There are numerous entries about haymaking but the most complete set comes from 1854 which, like 1827, appears to have been another difficult year. It begins with him having to bring hay back from his lands in West Coker an expensive business but one suspects Mr Samways made more than one trip.

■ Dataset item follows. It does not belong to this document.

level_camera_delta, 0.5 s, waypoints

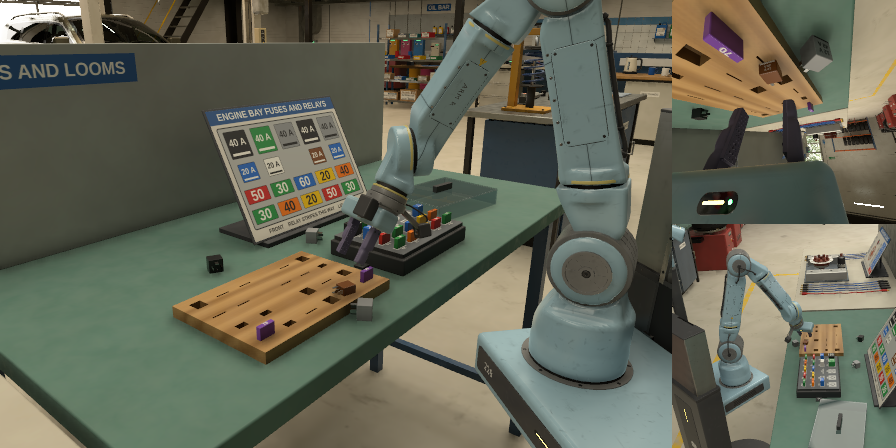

He was the local agent for the Wellington Manure Works . Note Martin’s use of women workers again,
25th January 1854 | Sent for a Load of Hay Coker |
29th March 1854 | Pd Mr Samways Carting a Load of Hay from Coker £1 Pd Woman Ground dressing &c 10s 8d |
Normally in May he would have turned his cattle out to grass but instead we find him purchasing more hay from Robert Dunford of Rampisham,
8th May 1854 | Attendg Nine Acres Planting Mangle ½ day rain came on Pd Farmer Dunford for Hay £6 |
He did not have it collected immediately though and it was not until the 19th that it was fetched to Evershot,
18th May 1854 | Went to Toller down Fair Rain Came |
19th May 1854 | [Fetched Hay from Ransom] Bought of Farmer Dunford |
By this time he must surely have turned his cows out but the in May and June there are several entries about rain coming and it was probably a rather cold wet spring. Rather despondently in July he noted,
3rd July 1854 | At Home on Various matters { Wet Weather no Hay about Yet |
They had just got started when it rained again,
18th July 1854 | Attending Haymaking |
19th July 1854 | At Home on Various matters Rain in the Morning no Haymaking |
It is difficult to see how he could have got the hay to dry in time but he ricked it nevertheless,
20th July 1854 | Haymaking Rick’d Poor Close & Yarn barton Paid Mr Vine mowing &c £1 919s 8d |
21st July 1854 | Haymaking Rick’d Courtlands |
22nd July 1854 | Haymaking in Pipershay Pd Men helping Ricking Tipping Ricks &c 10s |
24th July 1854 | Haymaking Ricked Pipershay and made it very well |
25th July 1854 | Attending Tipping Rick’s &c a very Hot Day Pd Mrs Reynolds on Acct of Haymaking [Coker] £5 |
26th July 1854 | Attending Tipping Pipers Rick &c and Mangling |
Again it’s interesting to see a woman making the hay at West Coker although it is not clear who she is. There was an Elizabeth Coker [34] living in the village in 1851 but she is shown as a laundress.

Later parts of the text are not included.